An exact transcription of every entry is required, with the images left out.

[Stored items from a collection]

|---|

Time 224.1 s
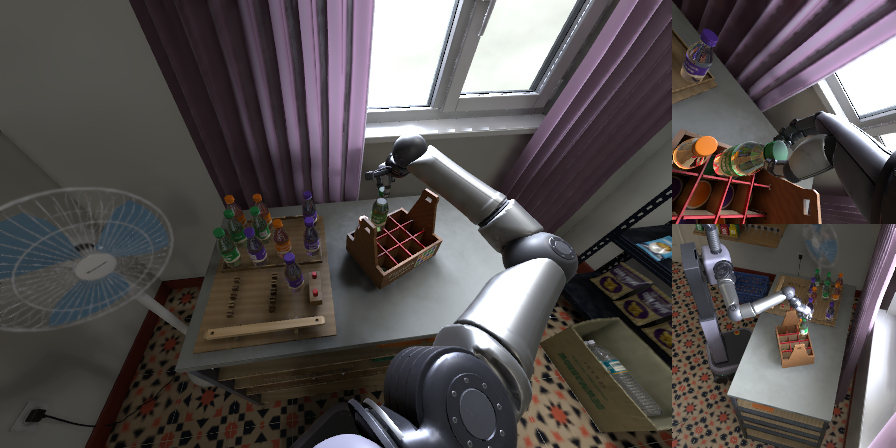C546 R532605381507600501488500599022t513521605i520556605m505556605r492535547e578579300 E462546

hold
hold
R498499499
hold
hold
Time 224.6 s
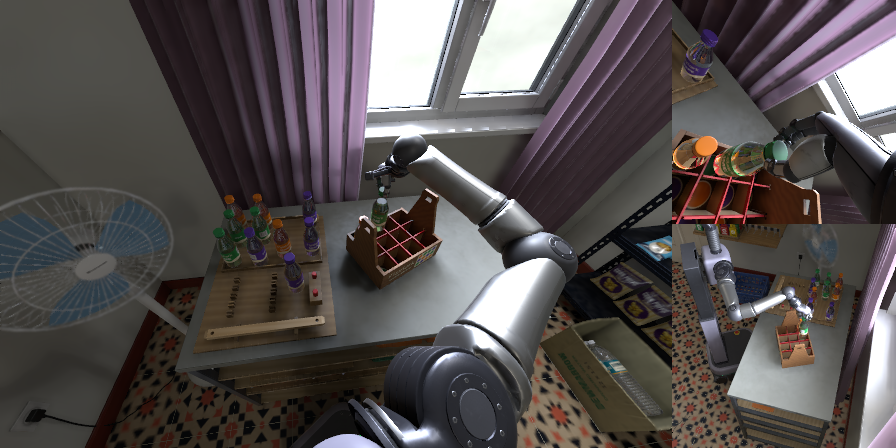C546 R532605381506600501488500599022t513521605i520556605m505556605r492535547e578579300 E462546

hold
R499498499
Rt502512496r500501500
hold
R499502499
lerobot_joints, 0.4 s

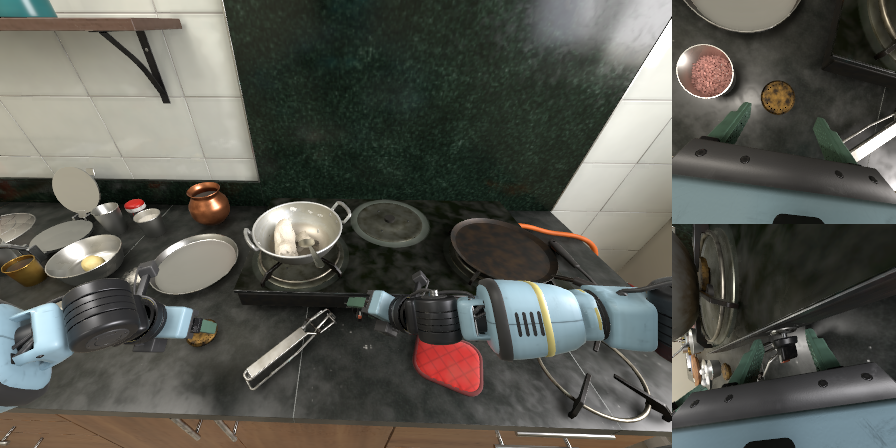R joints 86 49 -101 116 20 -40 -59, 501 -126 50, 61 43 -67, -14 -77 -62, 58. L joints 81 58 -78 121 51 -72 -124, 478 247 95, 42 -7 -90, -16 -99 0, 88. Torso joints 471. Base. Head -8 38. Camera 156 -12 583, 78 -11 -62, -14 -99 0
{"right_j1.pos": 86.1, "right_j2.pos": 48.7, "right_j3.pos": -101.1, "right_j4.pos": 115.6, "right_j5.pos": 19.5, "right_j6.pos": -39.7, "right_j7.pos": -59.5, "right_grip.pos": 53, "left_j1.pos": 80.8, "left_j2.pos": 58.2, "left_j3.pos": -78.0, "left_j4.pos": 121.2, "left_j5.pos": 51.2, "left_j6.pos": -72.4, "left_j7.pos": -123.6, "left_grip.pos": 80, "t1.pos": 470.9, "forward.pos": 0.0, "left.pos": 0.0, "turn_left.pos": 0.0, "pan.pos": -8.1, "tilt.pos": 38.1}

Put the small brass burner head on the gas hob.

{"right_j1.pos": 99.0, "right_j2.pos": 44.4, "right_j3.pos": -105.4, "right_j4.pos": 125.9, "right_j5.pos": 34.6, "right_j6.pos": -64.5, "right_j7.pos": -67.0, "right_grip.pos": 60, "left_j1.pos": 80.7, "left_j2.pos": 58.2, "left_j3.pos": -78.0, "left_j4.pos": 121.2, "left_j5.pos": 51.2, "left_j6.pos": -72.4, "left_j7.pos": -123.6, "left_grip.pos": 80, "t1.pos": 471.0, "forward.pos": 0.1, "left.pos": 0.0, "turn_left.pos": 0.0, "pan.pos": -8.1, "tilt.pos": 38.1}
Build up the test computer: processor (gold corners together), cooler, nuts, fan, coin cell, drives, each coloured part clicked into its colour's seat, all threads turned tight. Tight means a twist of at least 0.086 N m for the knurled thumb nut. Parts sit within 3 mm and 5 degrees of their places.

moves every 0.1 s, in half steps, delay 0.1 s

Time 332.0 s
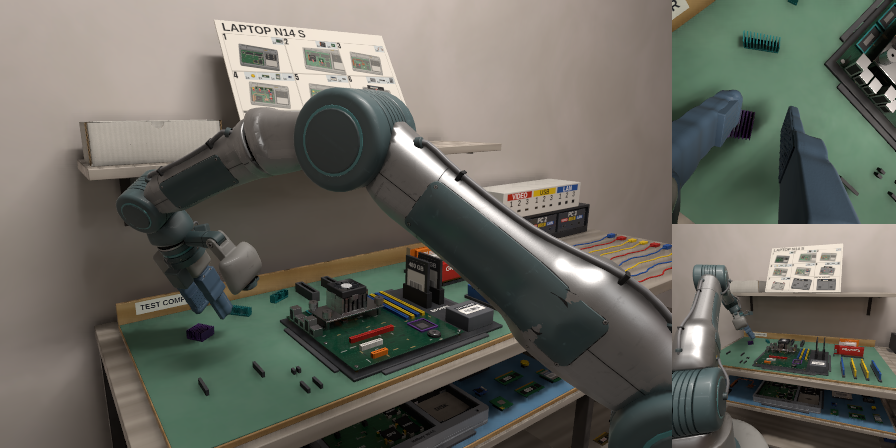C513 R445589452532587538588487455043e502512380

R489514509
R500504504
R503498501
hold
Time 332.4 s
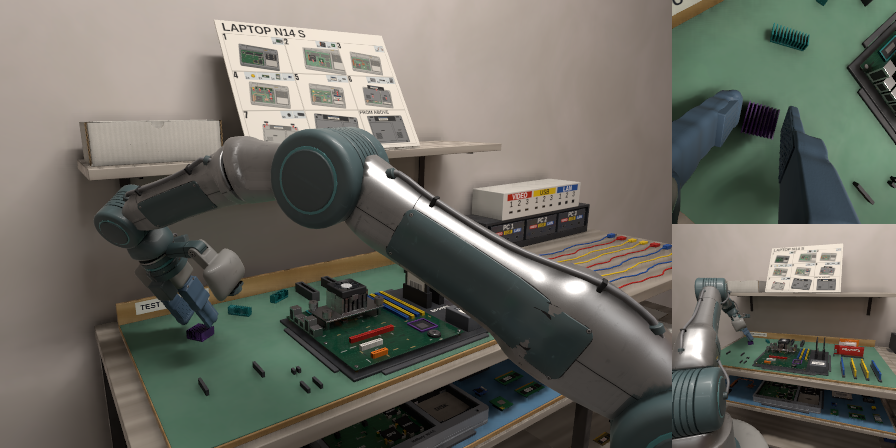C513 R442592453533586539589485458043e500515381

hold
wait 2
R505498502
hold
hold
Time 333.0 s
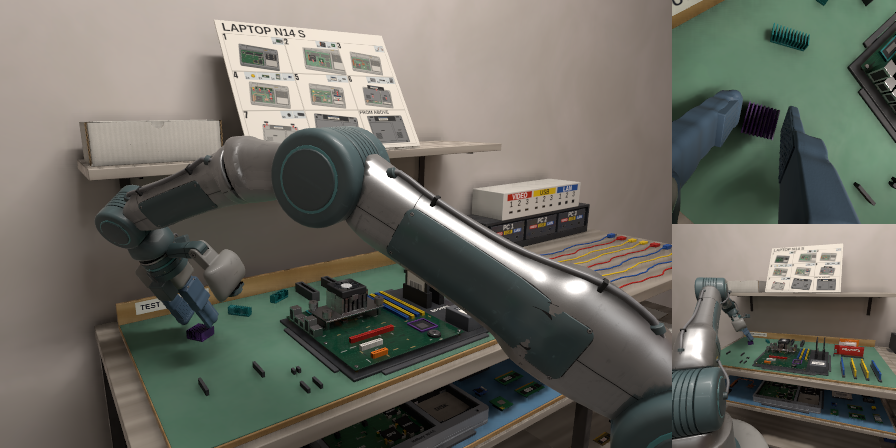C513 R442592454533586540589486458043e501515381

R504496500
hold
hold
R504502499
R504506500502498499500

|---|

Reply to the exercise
Time 224.1 s
C546 R532605381507600501488500599022t513521605i520556605m505556605r492535547e578579300 E462546

hold
hold
R498499499
hold
hold
Time 224.6 s
C546 R532605381506600501488500599022t513521605i520556605m505556605r492535547e578579300 E462546

hold
R499498499
Rt502512496r500501500
hold
R499502499
lerobot_joints, 0.4 s

R joints 86 49 -101 116 20 -40 -59, 501 -126 50, 61 43 -67, -14 -77 -62, 58. L joints 81 58 -78 121 51 -72 -124, 478 247 95, 42 -7 -90, -16 -99 0, 88. Torso joints 471. Base. Head -8 38. Camera 156 -12 583, 78 -11 -62, -14 -99 0
{"right_j1.pos": 86.1, "right_j2.pos": 48.7, "right_j3.pos": -101.1, "right_j4.pos": 115.6, "right_j5.pos": 19.5, "right_j6.pos": -39.7, "right_j7.pos": -59.5, "right_grip.pos": 53, "left_j1.pos": 80.8, "left_j2.pos": 58.2, "left_j3.pos": -78.0, "left_j4.pos": 121.2, "left_j5.pos": 51.2, "left_j6.pos": -72.4, "left_j7.pos": -123.6, "left_grip.pos": 80, "t1.pos": 470.9, "forward.pos": 0.0, "left.pos": 0.0, "turn_left.pos": 0.0, "pan.pos": -8.1, "tilt.pos": 38.1}

Put the small brass burner head on the gas hob.

{"right_j1.pos": 99.0, "right_j2.pos": 44.4, "right_j3.pos": -105.4, "right_j4.pos": 125.9, "right_j5.pos": 34.6, "right_j6.pos": -64.5, "right_j7.pos": -67.0, "right_grip.pos": 60, "left_j1.pos": 80.7, "left_j2.pos": 58.2, "left_j3.pos": -78.0, "left_j4.pos": 121.2, "left_j5.pos": 51.2, "left_j6.pos": -72.4, "left_j7.pos": -123.6, "left_grip.pos": 80, "t1.pos": 471.0, "forward.pos": 0.1, "left.pos": 0.0, "turn_left.pos": 0.0, "pan.pos": -8.1, "tilt.pos": 38.1}
Build up the test computer: processor (gold corners together), cooler, nuts, fan, coin cell, drives, each coloured part clicked into its colour's seat, all threads turned tight. Tight means a twist of at least 0.086 N m for the knurled thumb nut. Parts sit within 3 mm and 5 degrees of their places.

moves every 0.1 s, in half steps, delay 0.1 s

Time 332.0 s
C513 R445589452532587538588487455043e502512380

R489514509
R500504504
R503498501
hold
Time 332.4 s
C513 R442592453533586539589485458043e500515381

hold
wait 2
R505498502
hold
hold
Time 333.0 s
C513 R442592454533586540589486458043e501515381

R504496500
hold
hold
R504502499
R504506500502498499500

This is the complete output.